[<prev] [next>] [<thread-prev] [thread-next>] [day] [month] [year] [list]
Message-ID: <20250424192613.356969984@goodmis.org>
Date: Thu, 24 Apr 2025 15:25:02 -0400
From: Steven Rostedt <rostedt@...dmis.org>
To: linux-kernel@...r.kernel.org,
linux-trace-kernel@...r.kernel.org
Cc: Masami Hiramatsu <mhiramat@...nel.org>,
Mark Rutland <mark.rutland@....com>,
Mathieu Desnoyers <mathieu.desnoyers@...icios.com>,
Andrew Morton <akpm@...ux-foundation.org>,
Josh Poimboeuf <jpoimboe@...nel.org>,
x86@...nel.org,
Peter Zijlstra <peterz@...radead.org>,
Ingo Molnar <mingo@...nel.org>,
Arnaldo Carvalho de Melo <acme@...nel.org>,
Indu Bhagat <indu.bhagat@...cle.com>,
Alexander Shishkin <alexander.shishkin@...ux.intel.com>,
Jiri Olsa <jolsa@...nel.org>,
Namhyung Kim <namhyung@...nel.org>,
Ian Rogers <irogers@...gle.com>,
Adrian Hunter <adrian.hunter@...el.com>,
linux-perf-users@...r.kernel.org,
Mark Brown <broonie@...nel.org>,
linux-toolchains@...r.kernel.org,
Jordan Rome <jordalgo@...a.com>,
Sam James <sam@...too.org>,
Andrii Nakryiko <andrii.nakryiko@...il.com>,
Jens Remus <jremus@...ux.ibm.com>,
Florian Weimer <fweimer@...hat.com>,
Andy Lutomirski <luto@...nel.org>,
Weinan Liu <wnliu@...gle.com>,
Blake Jones <blakejones@...gle.com>,
Beau Belgrave <beaub@...ux.microsoft.com>,
"Jose E. Marchesi" <jemarch@....org>,
Alexander Aring <aahringo@...hat.com>
Subject: [PATCH v5 6/9] tracing: Implement deferred user space stacktracing
From: Steven Rostedt <rostedt@...dmis.org>
Use the unwind_deferred_*() interface to be able to trace deferred user
space stacks.
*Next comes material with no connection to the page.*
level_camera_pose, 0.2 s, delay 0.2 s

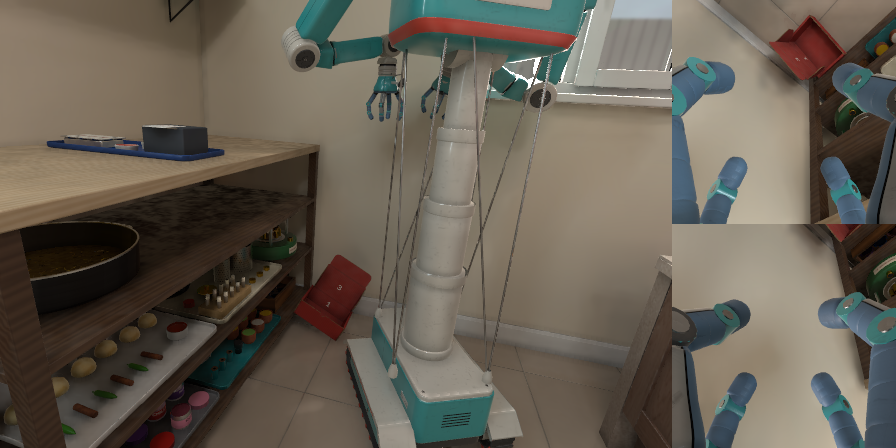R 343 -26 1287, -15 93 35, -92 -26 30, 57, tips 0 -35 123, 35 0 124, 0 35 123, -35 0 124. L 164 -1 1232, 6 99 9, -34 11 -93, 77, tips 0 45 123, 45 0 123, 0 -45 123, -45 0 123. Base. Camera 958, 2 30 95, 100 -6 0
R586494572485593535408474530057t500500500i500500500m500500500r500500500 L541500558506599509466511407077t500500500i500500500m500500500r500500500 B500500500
This creates two new ftrace events:
user_unwind_cookie
user_unwind_stack
The user_unwind_cookie will record into the ring buffer the cookie given
from unwind_deferred_request(), and the user_unwind_stack will record into
the ring buffer the user space stack as well as the cookie associated with
it.
Signed-off-by: Steven Rostedt (Google) <rostedt@...dmis.org>
---
kernel/trace/trace.c | 93 ++++++++++++++++++++++++++++++++++++
kernel/trace/trace.h | 12 +++++
kernel/trace/trace_entries.h | 24 ++++++++++
kernel/trace/trace_export.c | 23 +++++++++
kernel/trace/trace_output.c | 72 ++++++++++++++++++++++++++++
5 files changed, 224 insertions(+)
diff --git a/kernel/trace/trace.c b/kernel/trace/trace.c
index 523e98cd121d..71340207321e 100644
--- a/kernel/trace/trace.c
+++ b/kernel/trace/trace.c
@@ -3077,6 +3077,66 @@ EXPORT_SYMBOL_GPL(trace_dump_stack);
#ifdef CONFIG_USER_STACKTRACE_SUPPORT
static DEFINE_PER_CPU(int, user_stack_count);
+static void trace_user_unwind_callback(struct unwind_work *unwind,
+ struct unwind_stacktrace *trace,
+ u64 ctx_cookie)
+{
+ struct trace_array *tr = container_of(unwind, struct trace_array, unwinder);
+ struct trace_buffer *buffer = tr->array_buffer.buffer;
+ struct userunwind_stack_entry *entry;
+ struct ring_buffer_event *event;
+ unsigned int trace_ctx;
+ unsigned long *caller;
+ unsigned int offset;
+ int len;
+ int i;
+
+ if (!(tr->trace_flags & TRACE_ITER_USERSTACKTRACE_DELAY))
+ return;
+
+ len = trace->nr * sizeof(unsigned long) + sizeof(*entry);
+
+ trace_ctx = tracing_gen_ctx();
+ event = __trace_buffer_lock_reserve(buffer, TRACE_USER_UNWIND_STACK,
+ len, trace_ctx);
+ if (!event)
+ return;
+
+ entry = ring_buffer_event_data(event);
+
+ entry->cookie = ctx_cookie;
+
+ offset = sizeof(*entry);
+ len = sizeof(unsigned long) * trace->nr;
+
+ entry->__data_loc_stack = offset | (len << 16);
+ caller = (void *)entry + offset;
+
+ for (i = 0; i < trace->nr; i++) {
+ caller[i] = trace->entries[i];
+ }
+
+ __buffer_unlock_commit(buffer, event);
+}
+
+static void
+ftrace_trace_userstack_delay(struct trace_array *tr,
+ struct trace_buffer *buffer, unsigned int trace_ctx)
+{
+ struct userunwind_cookie_entry *entry;
+ struct ring_buffer_event *event;
+
+ event = __trace_buffer_lock_reserve(buffer, TRACE_USER_UNWIND_COOKIE,
+ sizeof(*entry), trace_ctx);
+ if (!event)
+ return;
+ entry = ring_buffer_event_data(event);
+
+ unwind_deferred_request(&tr->unwinder, &entry->cookie);
+
+ __buffer_unlock_commit(buffer, event);
+}
+
static void
ftrace_trace_userstack(struct trace_array *tr,
struct trace_buffer *buffer, unsigned int trace_ctx)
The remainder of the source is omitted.